Start here: Route all hooks through a single dispatch point. Implement the trust gate before adding any external hook type. Register cleanup handlers during init, not at usage sites.

In Claude Code: Use

/update-config
to configure hooks (pre/post tool execution, prompt submission).

Tradeoffs:

  • All-or-nothing hook trust is simple but coarse — one untrusted hook disables the entire extension system.
  • Disk-backed task output keeps memory constant but adds I/O latency proportional to concurrent work units.

Go deeper: references/hook-lifecycle-pattern.md | references/task-decomposition-pattern.md | references/bootstrap-sequence-pattern.md


Gotchas

Non-obvious principles that will cause bugs if you violate them:

  1. Concurrency classification is per-call, not per-tool. A tool may be safe for some inputs and unsafe for others. Don't assume a tool's concurrency behavior is static — the runtime decides per invocation.

  2. Permission evaluation has side effects. The permission checker tracks denials, transforms modes, and updates state. Don't treat it as a pure lookup function.

  3. Most async work skips the "pending" state. In practice, work units register directly as "running." Don't build UIs that assume every work unit starts pending.

  4. Fork children must not fork. The recursive guard preserves a single-level invariant. The fork tool stays in the child's tool pool (for prompt cache sharing) but is blocked at call time.
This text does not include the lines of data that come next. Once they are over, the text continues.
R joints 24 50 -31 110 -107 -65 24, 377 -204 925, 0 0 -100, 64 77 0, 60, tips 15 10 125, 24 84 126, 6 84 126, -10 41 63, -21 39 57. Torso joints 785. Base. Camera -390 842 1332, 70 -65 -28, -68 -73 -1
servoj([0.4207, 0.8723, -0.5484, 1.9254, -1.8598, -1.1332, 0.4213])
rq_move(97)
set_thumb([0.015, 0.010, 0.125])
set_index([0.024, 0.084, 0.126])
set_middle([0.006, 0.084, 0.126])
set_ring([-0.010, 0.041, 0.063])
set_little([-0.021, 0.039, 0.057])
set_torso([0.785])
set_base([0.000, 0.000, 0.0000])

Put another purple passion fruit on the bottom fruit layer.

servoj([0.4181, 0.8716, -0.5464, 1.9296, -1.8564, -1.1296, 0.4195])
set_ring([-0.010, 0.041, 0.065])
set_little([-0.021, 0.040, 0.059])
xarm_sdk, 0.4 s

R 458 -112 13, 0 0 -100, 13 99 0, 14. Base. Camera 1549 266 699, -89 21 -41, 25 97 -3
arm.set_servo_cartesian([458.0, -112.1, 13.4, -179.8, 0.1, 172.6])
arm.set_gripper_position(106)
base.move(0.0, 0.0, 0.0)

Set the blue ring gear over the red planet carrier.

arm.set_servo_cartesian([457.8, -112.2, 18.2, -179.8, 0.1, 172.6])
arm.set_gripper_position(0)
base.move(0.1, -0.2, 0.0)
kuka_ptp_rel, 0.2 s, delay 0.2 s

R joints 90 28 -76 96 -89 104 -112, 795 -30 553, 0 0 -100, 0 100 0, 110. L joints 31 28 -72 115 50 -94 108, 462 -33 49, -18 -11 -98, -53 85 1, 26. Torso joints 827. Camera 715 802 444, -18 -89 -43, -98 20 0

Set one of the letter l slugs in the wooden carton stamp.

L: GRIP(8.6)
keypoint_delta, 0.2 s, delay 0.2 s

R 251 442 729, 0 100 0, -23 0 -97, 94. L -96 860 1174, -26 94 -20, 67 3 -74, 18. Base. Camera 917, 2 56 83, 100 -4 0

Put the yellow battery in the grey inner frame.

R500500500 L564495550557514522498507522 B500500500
  5. Context builders are memoized but manually invalidated. Add a context source without adding a corresponding invalidation point, and the model sees stale data for the entire session.

  6. Memory indexes have hard caps. Entries beyond the cap are silently truncated. Without periodic cleanup, recent entries become invisible.

  7. Skill listing budgets are tight. Descriptions are concatenated and capped per entry. Front-load the most distinctive trigger language — the tail gets cut.

  8. Hook trust is all-or-nothing. If the workspace is untrusted, the entire hook system is disabled, not just individual suspicious hooks.

  9. The default permission for tools is "allow." Tools that don't implement custom permission logic delegate entirely to the rule-based system. Override only when you need tool-specific gates (path ACLs, quotas, etc.).

  10. Eviction requires notification. A terminal work unit is only GC-eligible after the parent has received the completion signal. Evicting before notification creates a race where the parent can never read the result.


When NOT to Use This Skill

This skill is about the harness around an agent, not:

  • Prompt engineering or system prompt design
  • Model selection or fine-tuning
  • Generic software architecture (MVC, microservices)
  • Chat UIs or conversational interfaces
  • LLM API integration basics

If your question is about the model itself rather than the system around it, this skill does not apply.